Team:Warsaw/Models evaluation

From 2009.igem.org

Contents

Methods to evaluate the models correctness

Ramachandran plot

Ramachandran plot is a plausible way to depict dihedral angles phi against psi in the amino acids backbone residues in protein structure. Since these angles are mainly responsible for protein conformation the plot indirectly reveal the local geometry of a polypeptide chain. If the analysed structure has a large number residues having dihedral angles with unexpected values for both dihedral angles it suggest that the structure might be incorrect.

RMSD

One of the most widely accepted difference measures for conformations of a molecule is least root mean square deviation (RMSD).
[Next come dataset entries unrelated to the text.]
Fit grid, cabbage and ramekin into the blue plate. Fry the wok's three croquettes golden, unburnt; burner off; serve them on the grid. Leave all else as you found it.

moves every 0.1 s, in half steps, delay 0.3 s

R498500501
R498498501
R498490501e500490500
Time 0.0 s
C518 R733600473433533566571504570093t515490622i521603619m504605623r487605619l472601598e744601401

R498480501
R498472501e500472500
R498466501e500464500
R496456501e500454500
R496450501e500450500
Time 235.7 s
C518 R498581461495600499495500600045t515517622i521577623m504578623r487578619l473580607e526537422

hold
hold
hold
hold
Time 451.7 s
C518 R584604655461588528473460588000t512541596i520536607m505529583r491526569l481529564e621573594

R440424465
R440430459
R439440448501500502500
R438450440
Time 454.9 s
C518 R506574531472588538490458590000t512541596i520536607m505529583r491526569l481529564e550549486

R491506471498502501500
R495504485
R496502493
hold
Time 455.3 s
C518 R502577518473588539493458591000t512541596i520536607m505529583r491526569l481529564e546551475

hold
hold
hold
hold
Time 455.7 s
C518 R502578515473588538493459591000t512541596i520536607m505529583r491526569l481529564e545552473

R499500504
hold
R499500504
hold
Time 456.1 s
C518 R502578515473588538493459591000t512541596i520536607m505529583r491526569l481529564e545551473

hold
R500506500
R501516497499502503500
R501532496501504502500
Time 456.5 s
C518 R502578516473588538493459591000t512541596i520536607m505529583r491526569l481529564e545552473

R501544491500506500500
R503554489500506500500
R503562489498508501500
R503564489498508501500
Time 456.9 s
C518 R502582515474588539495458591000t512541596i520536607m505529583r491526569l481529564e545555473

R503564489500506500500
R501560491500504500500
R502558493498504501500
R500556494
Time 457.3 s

To calculate the RMSD of a pair of structures it is required for each structure to be represented as a 3N-length vector of coordinates. The RMSD is the square root of the average of the squared distances between corresponding atoms of both compared structures. It is a measure of the average atomic displacement between the two conformations.

TM-score

TM-score is a recently proposed scale for measuring the structural similarity between two structures . The purpose of proposing TM-score is to solve the problem of RMSD which is sensitive to the local error. Because RMSD is an average distance of all residue pairs in two structures, a local error (e.g. a misorientation of the tail) will arise a big RMSD value although the global topology is correct. In TM-score, however, the small distance is weighted stronger than the big distance which makes the score insensitive to the local modeling error. The value of TM score is in the range of [0,1] and a TM-score >0.5 indicates a model of correct topology and a TM-score < 0.17 means only a random similarity. These cutoff does not depends on the protein length.

C-score

C-score is a confidence score for estimating the quality of predicted models by I-TASSER server. It is calculated based on the significance of threading template alignments and the convergence parameters of the structure assembly simulations. C-score is typically in the range of [-5,2], where a C-score of higher value signifies a model with a high confidence and vice-versa. In a benchmark test set of 500 non-homologous proteins, it has been found that C-score is highly correlated with TM-score and RMSD.